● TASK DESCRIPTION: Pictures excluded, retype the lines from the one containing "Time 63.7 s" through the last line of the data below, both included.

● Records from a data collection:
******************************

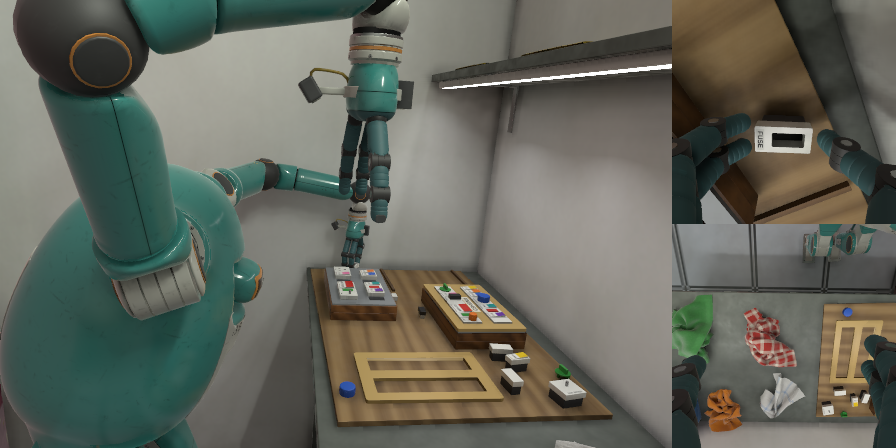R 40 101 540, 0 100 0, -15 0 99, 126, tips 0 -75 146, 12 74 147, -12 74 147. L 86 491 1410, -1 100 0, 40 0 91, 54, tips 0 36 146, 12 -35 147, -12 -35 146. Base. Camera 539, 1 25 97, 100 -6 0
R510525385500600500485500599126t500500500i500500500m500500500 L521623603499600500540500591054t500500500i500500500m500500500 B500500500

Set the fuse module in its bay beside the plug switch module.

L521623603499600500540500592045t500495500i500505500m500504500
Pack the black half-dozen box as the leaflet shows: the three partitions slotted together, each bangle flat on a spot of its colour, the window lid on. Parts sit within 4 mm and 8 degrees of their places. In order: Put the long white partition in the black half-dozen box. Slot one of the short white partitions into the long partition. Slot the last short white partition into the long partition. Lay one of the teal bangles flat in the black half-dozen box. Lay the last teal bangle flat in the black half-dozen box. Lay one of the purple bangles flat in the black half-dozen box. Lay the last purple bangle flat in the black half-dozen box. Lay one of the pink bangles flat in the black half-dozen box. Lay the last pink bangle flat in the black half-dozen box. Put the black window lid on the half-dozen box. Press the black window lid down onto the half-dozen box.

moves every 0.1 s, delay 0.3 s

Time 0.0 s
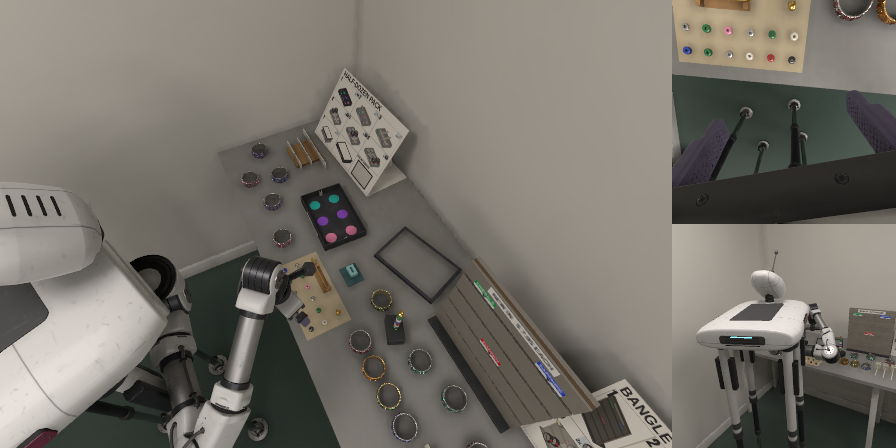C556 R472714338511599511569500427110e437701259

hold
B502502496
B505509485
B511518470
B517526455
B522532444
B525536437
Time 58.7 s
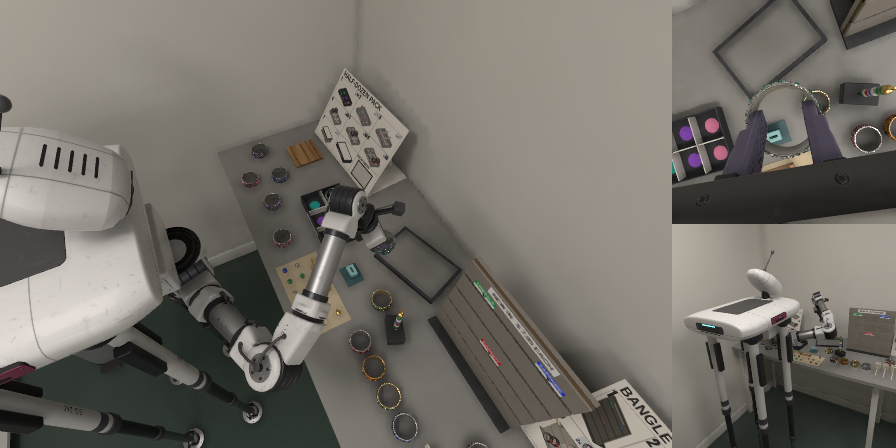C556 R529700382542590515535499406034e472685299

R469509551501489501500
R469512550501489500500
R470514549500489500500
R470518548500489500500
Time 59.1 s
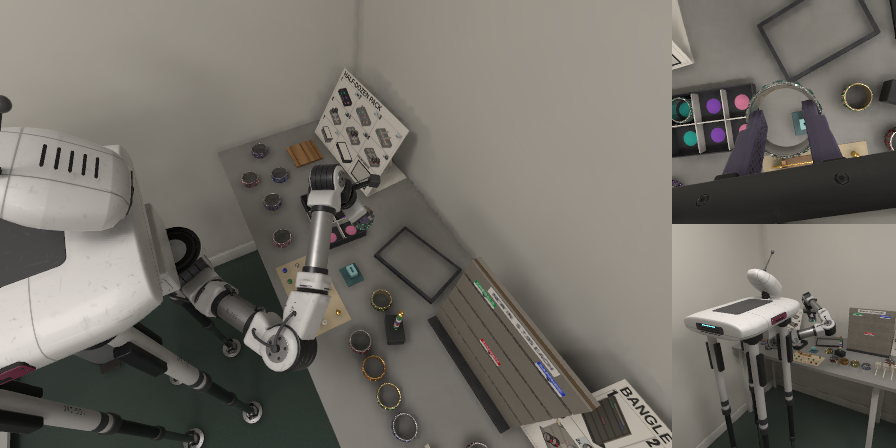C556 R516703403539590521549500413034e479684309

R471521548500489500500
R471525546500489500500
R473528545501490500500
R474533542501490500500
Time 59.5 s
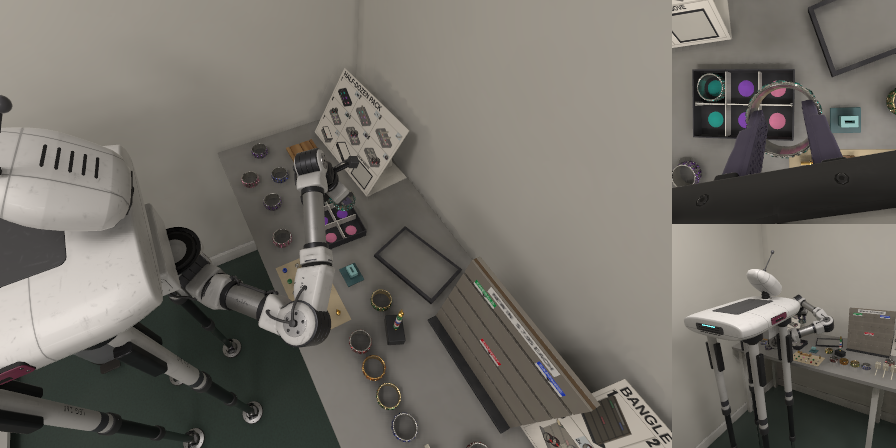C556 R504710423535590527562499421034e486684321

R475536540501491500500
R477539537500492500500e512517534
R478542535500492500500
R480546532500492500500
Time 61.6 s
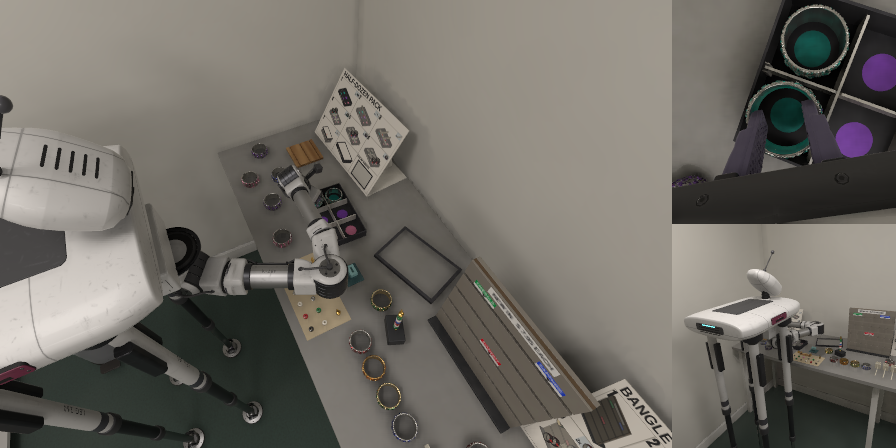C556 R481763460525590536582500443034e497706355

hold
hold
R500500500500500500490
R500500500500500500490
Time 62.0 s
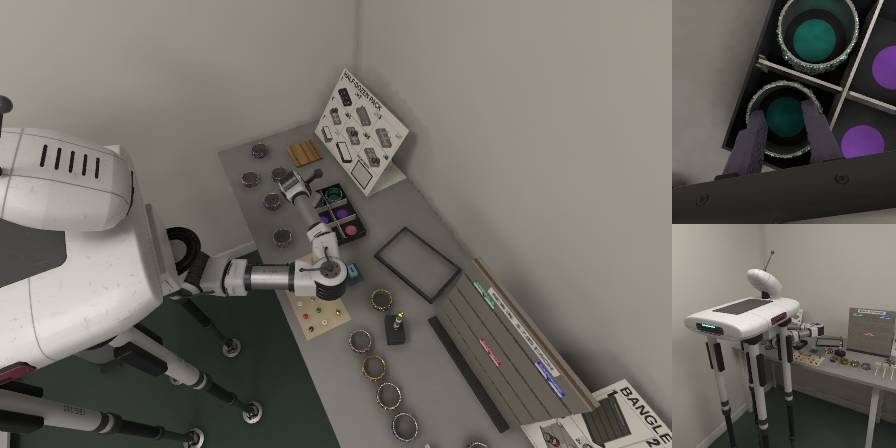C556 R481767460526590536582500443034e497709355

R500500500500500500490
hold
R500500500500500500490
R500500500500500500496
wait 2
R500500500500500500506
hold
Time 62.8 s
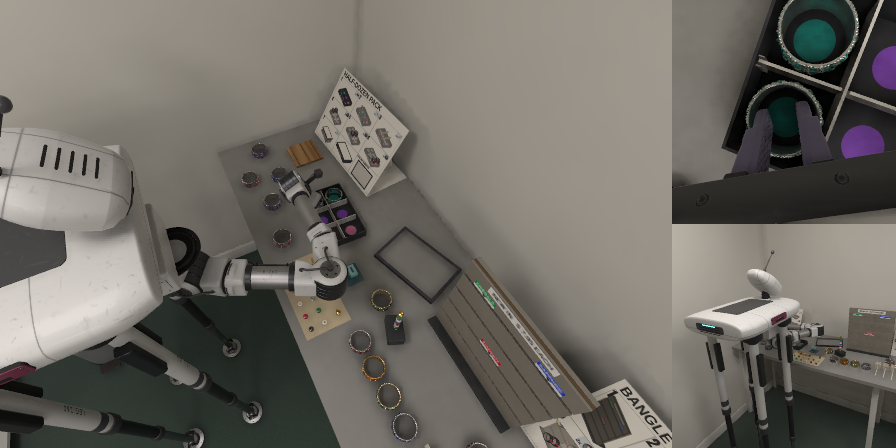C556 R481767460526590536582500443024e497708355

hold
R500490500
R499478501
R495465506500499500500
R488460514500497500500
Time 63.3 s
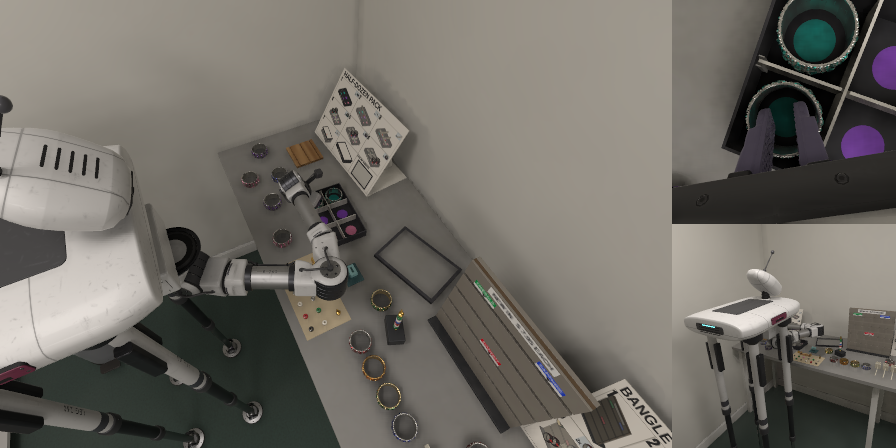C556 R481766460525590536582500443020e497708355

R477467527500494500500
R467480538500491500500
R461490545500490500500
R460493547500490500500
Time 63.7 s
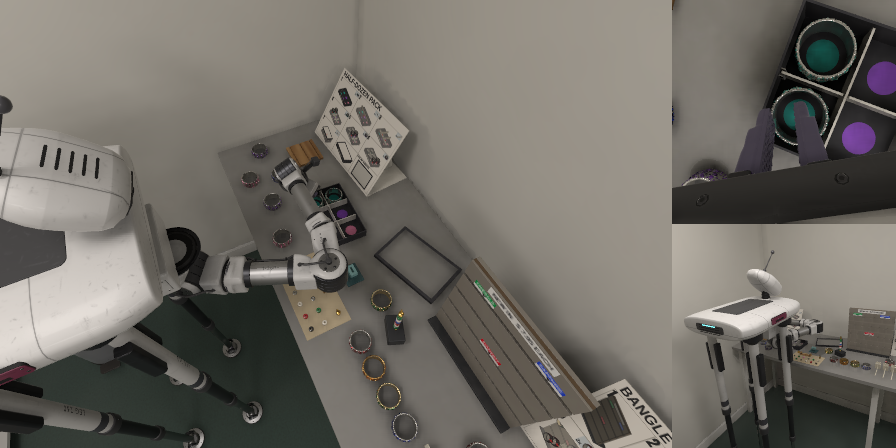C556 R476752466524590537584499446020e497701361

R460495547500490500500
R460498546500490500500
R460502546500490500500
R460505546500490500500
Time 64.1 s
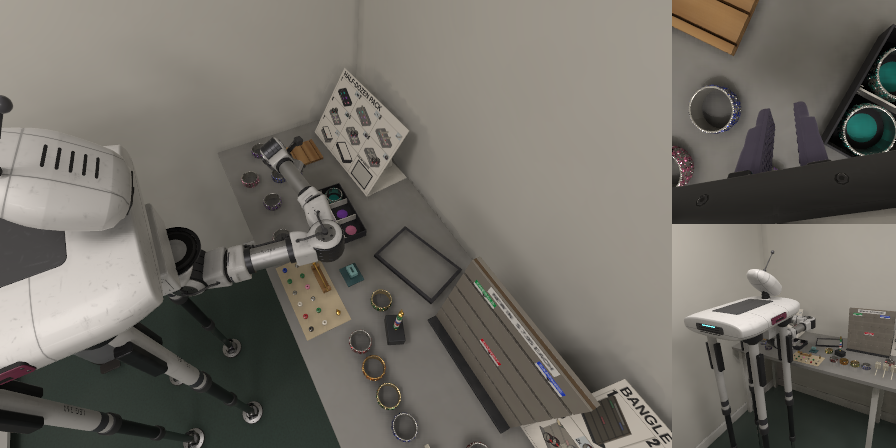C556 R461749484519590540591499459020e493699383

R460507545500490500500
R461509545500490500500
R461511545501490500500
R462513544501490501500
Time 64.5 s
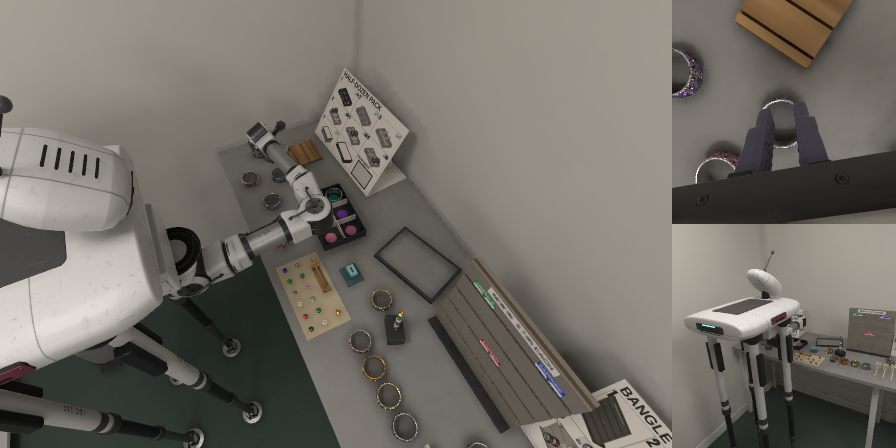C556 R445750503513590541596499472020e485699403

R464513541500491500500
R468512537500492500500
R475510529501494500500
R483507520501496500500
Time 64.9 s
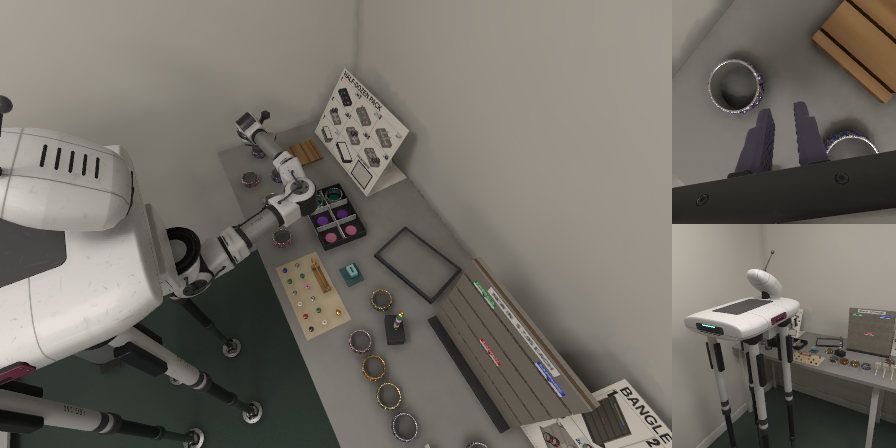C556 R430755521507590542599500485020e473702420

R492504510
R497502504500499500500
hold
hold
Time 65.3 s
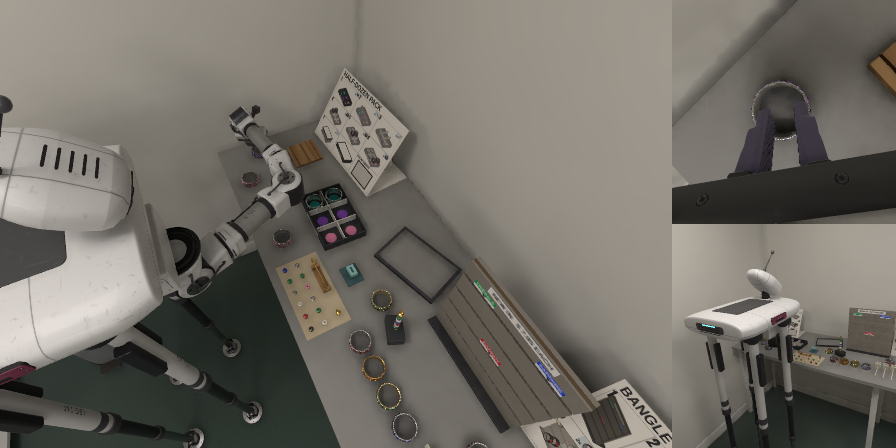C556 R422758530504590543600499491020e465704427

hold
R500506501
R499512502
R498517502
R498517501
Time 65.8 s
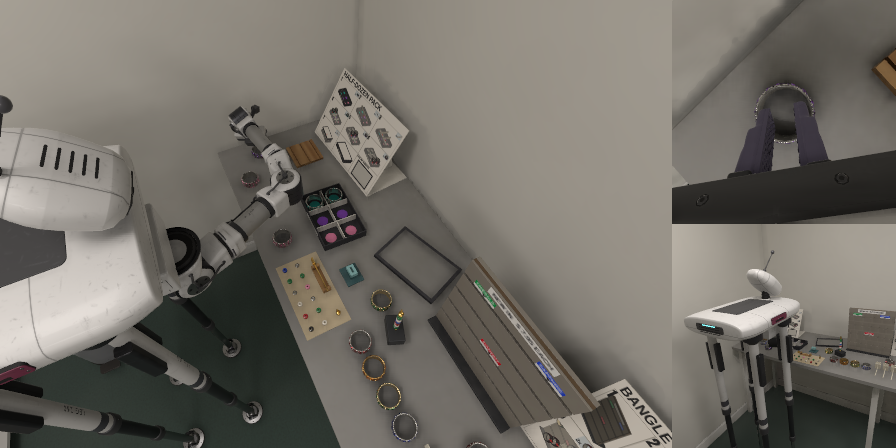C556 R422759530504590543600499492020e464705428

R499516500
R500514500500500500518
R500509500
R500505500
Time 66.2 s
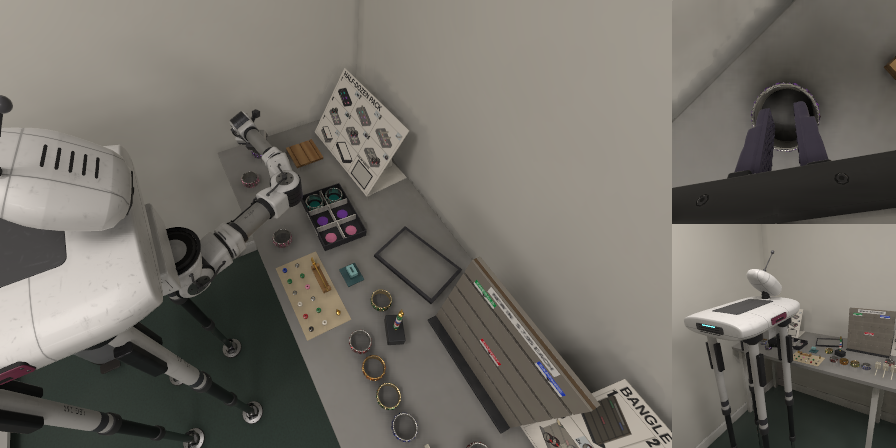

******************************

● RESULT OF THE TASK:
Time 63.7 s
C556 R476752466524590537584499446020e497701361

R460495547500490500500
R460498546500490500500
R460502546500490500500
R460505546500490500500
Time 64.1 s
C556 R461749484519590540591499459020e493699383

R460507545500490500500
R461509545500490500500
R461511545501490500500
R462513544501490501500
Time 64.5 s
C556 R445750503513590541596499472020e485699403

R464513541500491500500
R468512537500492500500
R475510529501494500500
R483507520501496500500
Time 64.9 s
C556 R430755521507590542599500485020e473702420

R492504510
R497502504500499500500
hold
hold
Time 65.3 s
C556 R422758530504590543600499491020e465704427

hold
R500506501
R499512502
R498517502
R498517501
Time 65.8 s
C556 R422759530504590543600499492020e464705428

R499516500
R500514500500500500518
R500509500
R500505500
Time 66.2 s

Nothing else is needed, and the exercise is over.